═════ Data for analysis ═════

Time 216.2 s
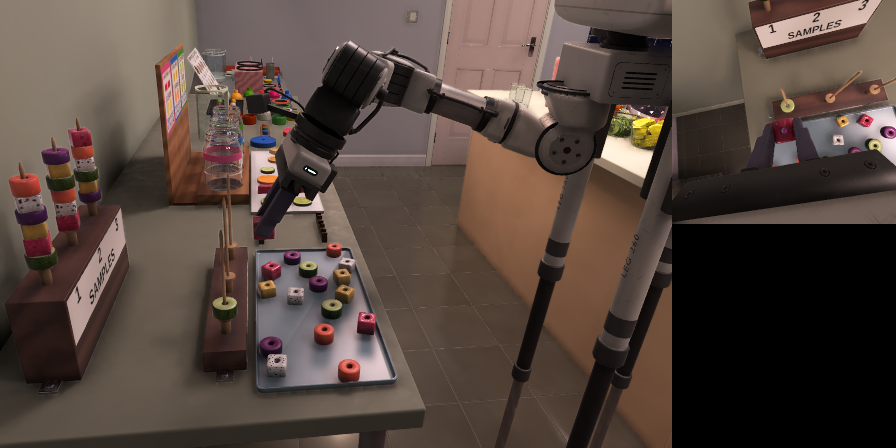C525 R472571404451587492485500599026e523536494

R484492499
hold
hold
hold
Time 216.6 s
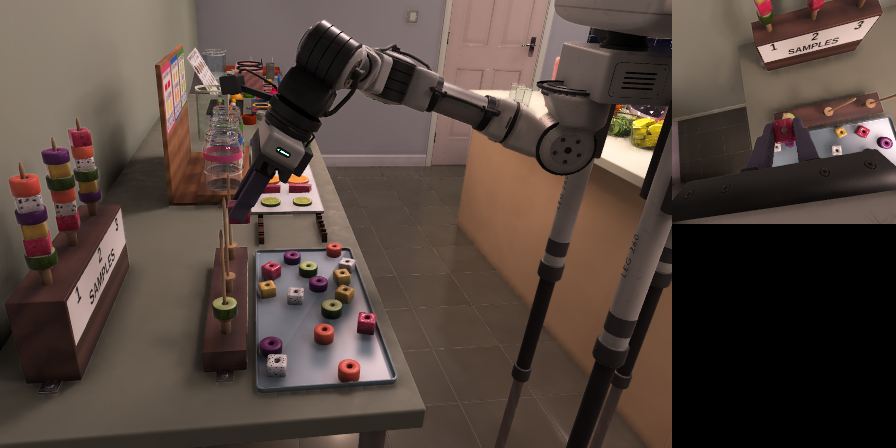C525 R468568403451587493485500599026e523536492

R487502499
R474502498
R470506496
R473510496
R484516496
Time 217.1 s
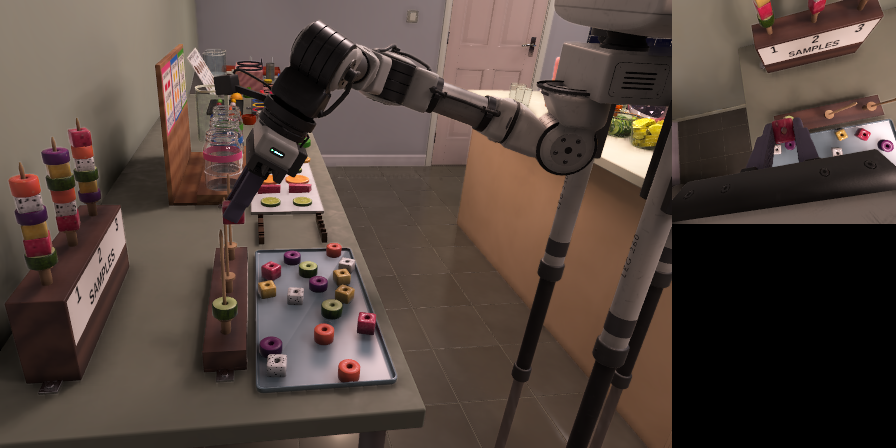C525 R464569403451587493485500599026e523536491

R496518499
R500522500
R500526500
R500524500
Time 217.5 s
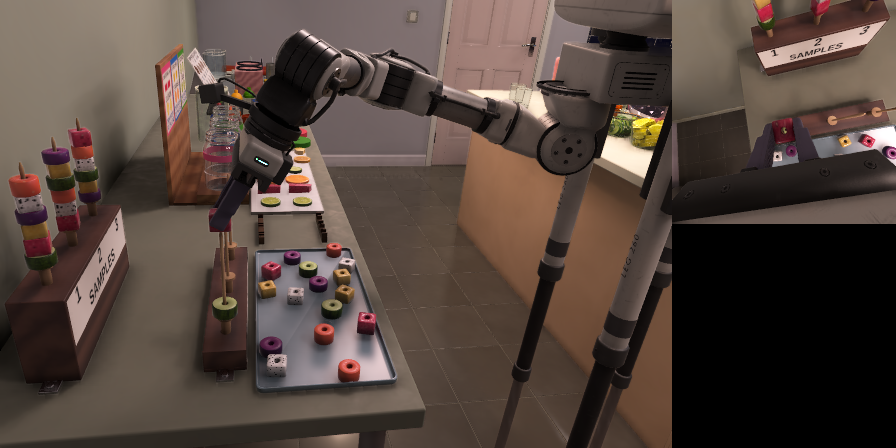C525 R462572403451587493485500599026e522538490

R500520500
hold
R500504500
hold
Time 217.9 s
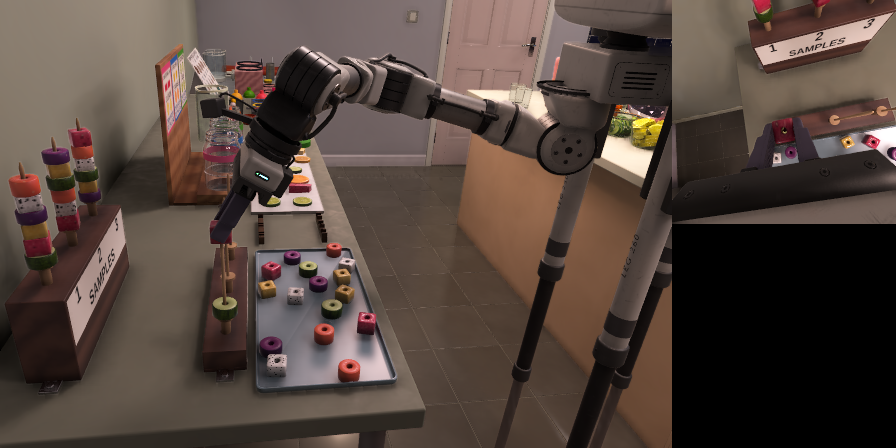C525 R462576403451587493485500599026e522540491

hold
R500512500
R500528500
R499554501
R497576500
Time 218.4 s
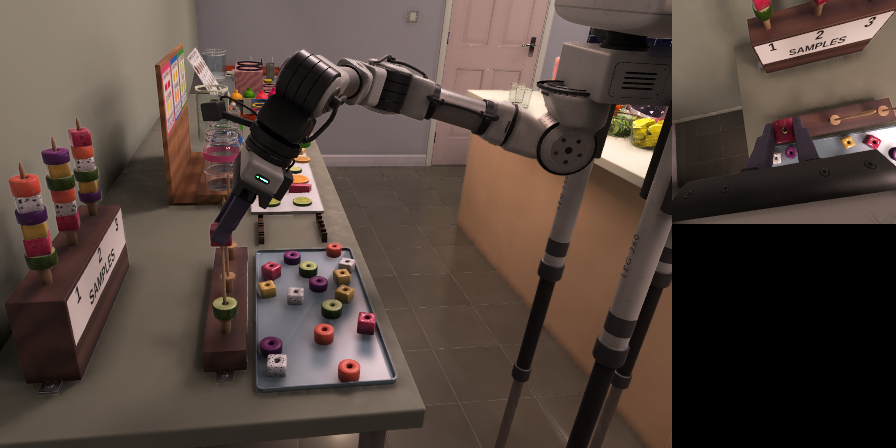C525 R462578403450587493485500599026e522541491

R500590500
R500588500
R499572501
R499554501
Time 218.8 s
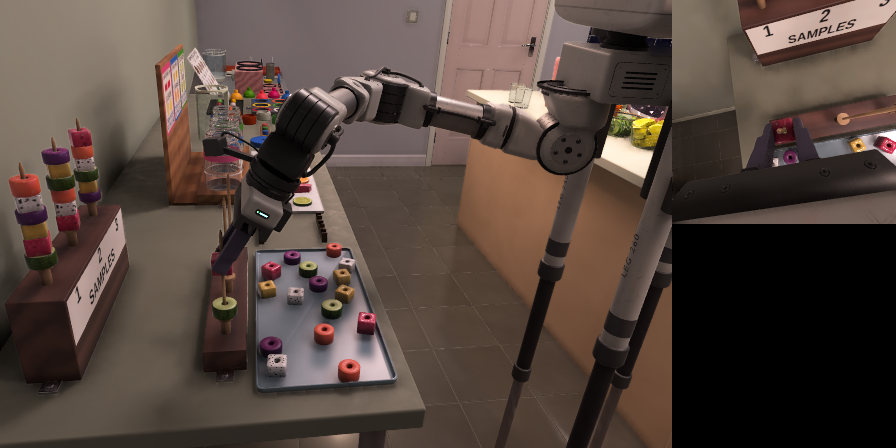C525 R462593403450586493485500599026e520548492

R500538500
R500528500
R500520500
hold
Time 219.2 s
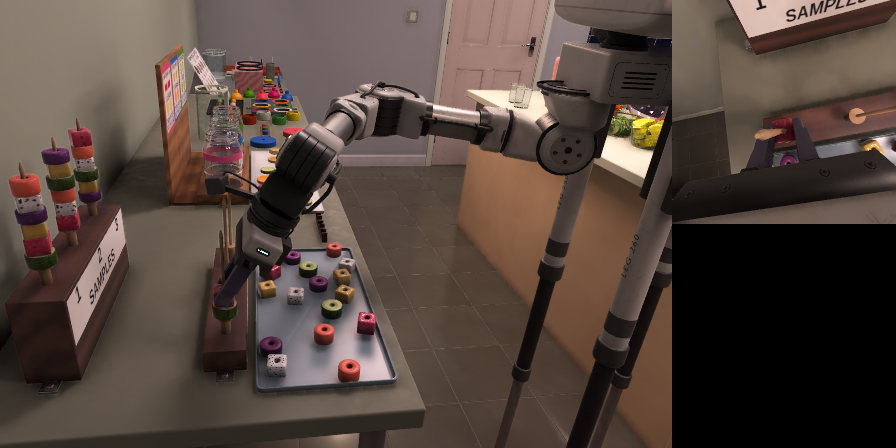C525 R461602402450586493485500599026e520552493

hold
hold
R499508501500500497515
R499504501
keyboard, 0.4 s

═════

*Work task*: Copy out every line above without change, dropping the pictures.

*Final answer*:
Time 216.2 s
C525 R472571404451587492485500599026e523536494

R484492499
hold
hold
hold
Time 216.6 s
C525 R468568403451587493485500599026e523536492

R487502499
R474502498
R470506496
R473510496
R484516496
Time 217.1 s
C525 R464569403451587493485500599026e523536491

R496518499
R500522500
R500526500
R500524500
Time 217.5 s
C525 R462572403451587493485500599026e522538490

R500520500
hold
R500504500
hold
Time 217.9 s
C525 R462576403451587493485500599026e522540491

hold
R500512500
R500528500
R499554501
R497576500
Time 218.4 s
C525 R462578403450587493485500599026e522541491

R500590500
R500588500
R499572501
R499554501
Time 218.8 s
C525 R462593403450586493485500599026e520548492

R500538500
R500528500
R500520500
hold
Time 219.2 s
C525 R461602402450586493485500599026e520552493

hold
hold
R499508501500500497515
R499504501
keyboard, 0.4 s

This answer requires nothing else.